Aujourd'hui, happé par le manque de courage des uns et des autres, c'est La Volte qui met les doigts dans la prise Jeff Noon, entreprise courageuse, vaguement suicidaire, et sans doute un tantinet trop ambitieuse pour une maison d'éditions assez jeune, manquant d'expérience dans le domaine de la traduction. Je m'explique : si on ne peut que louer le courage — moi chasseur Zéro, toi Pearl Harbour — de l'éditeur (Mathias Echenay, dont le nom n'apparaît nulle part dans le livre), on ne peut s'empêcher d'être (un petit peu) déçu par le produit fini : pas mal de coquilles ont survécu aux différentes relectures, la traduction regorge de mots anglais (dogboys qui aurait pu être traduit par garchiots ou garchiens selon le contexte ; sans parler des Smokey, Fiery, Skinner et autre surnoms/adjectifs faciles à traduire). Dans un livre où on ne peut pas traduire foultitude d'expressions (comme fish&chips) ou de titres de chanson (A Day in the Life, Strawberry fields), il est clair qu'il fallait aller un peu plus loin dans l'adaptation, s'éloigner un peu plus de la V.O. Il manque un bon mois de polissage, jugement sévère, mais inévitable quand on adore un auteur ; voilà pour les regrets qu'il convient de modérer car Marc Voline a, avant tout, fait un travail formidable, rendant globalement très agréable à lire un auteur aussi difficile à traduire que William S. Burroughs ou K.W. Jeter. Deux écrivains tarés qui ne sont pas cités ici par hasard, tant Noon semble être le fils techno du premier et le frère poétique de l'autre. Il y a plus de poésie chez Noon que chez Jeter, certes autant de morbidité, mais celle de Noon est beaucoup moins éprouvante car chargée de couleurs et de références pop. En fait, à bien y réfléchir, Jeff Noon a un frère dont il ignore l'existence : c'est évidemment le saxophoniste, scénariste et écrivain Jacques Barbéri (qu'on retrouvera très vite au sommaire de Bifrost, si j'en crois mon rédac'chef préféré).

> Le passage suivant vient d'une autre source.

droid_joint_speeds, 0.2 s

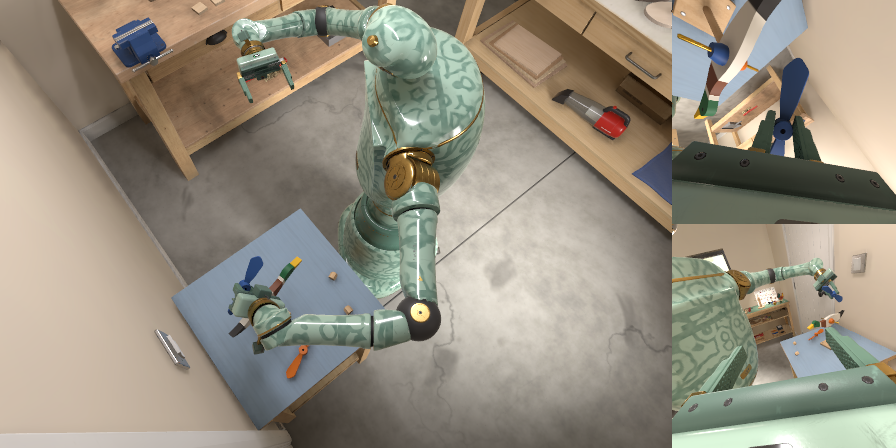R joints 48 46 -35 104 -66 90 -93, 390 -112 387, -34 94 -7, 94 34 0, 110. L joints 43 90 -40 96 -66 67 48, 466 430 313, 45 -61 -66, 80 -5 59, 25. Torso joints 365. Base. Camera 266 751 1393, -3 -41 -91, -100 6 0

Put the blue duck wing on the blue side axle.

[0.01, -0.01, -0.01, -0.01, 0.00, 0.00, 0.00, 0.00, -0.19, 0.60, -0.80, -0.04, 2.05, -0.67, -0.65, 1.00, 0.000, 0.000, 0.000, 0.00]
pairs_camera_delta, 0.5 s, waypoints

« De quoi parle Pollen ? » est une question qui évoque grandement un classique de la vieille devinette littéraire chausse-trappe : « Peut-on résumer Finnegan's Wake ? »… à la différence qu'il y a un fil conducteur, une histoire, dans Pollen, pas dans Finnegan's Wake.

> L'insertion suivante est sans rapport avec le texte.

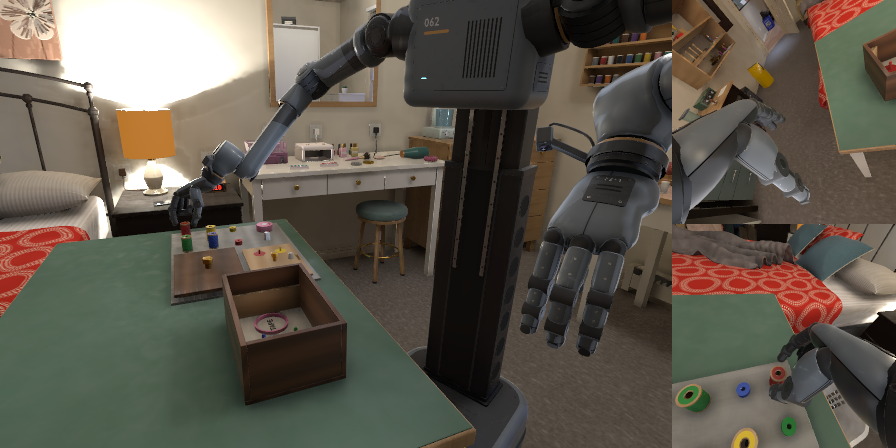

Pollen… C'est — liste non exhaustive — l'histoire d'une ombreflic qui enquête sur la mort d'un taxichien tué par des fleurs alors que le taux de pollen dans l'atmosphère atteint des sommets insoupçonnés. C'est l'histoire de Manchester écartelée entre rêve et réalité, peuplée d'humains, d'ombres, d'hommes-chiens, de chiens, de robots… et de zombies, à la périphérie, voire au-delà. C'est l'histoire d'un monde où la musique, la drogue et la nécrophilie ont une importance centrale. C'est l'histoire d'une société où, après la catastrophe « Fécondité 10 », tout s'est mélangé et hybridé. On ne copule pas impunément avec son grille-pain…

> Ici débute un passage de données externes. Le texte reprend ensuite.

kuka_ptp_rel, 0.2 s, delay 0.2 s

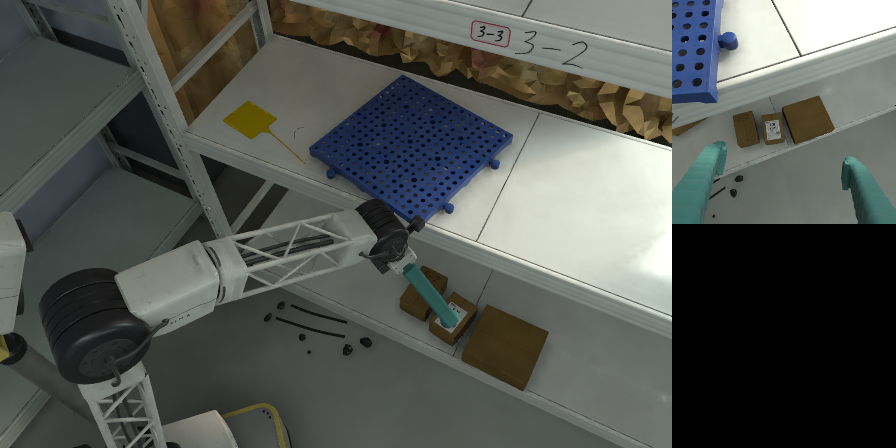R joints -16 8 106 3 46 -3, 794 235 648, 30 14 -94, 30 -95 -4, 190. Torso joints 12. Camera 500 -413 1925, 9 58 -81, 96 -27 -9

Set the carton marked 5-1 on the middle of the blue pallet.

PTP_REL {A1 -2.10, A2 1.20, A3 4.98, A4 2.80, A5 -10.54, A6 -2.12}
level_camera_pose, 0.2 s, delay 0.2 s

Extrait : « Il s'appelle Dove. Thomas Dove. Il surfe sur la tête des étrangers comme une plume. C'est ce qu'il est : corps de skater, crête de cheveux orange, une paire d'ailes-de-flic et un circuit sanguin bourré de Vurt. Le torrent du rêve. Tom est le meilleur ange Vurt des flics de Manchester, et il vole vers Rio de Bobdeniro avec un paquet de tests pour les phantasmes locaux. Son boulot de flic est de traquer et détruire les rêves illégaux ; trouver les Vurt de contrebande. Ecoutez le battement de ses ailes prismatiques colorer la fumée de l'esprit. Audace. Tom Dove : une route propre, humaine, vers la fantaisie ; si bon qu'il n'a pas besoin de prendre de plumes. Il est principalement humain, bien sûr, si ce n'est ces épaisses traînées de Vurt qui vivent dans sa chair. » (Page 111.)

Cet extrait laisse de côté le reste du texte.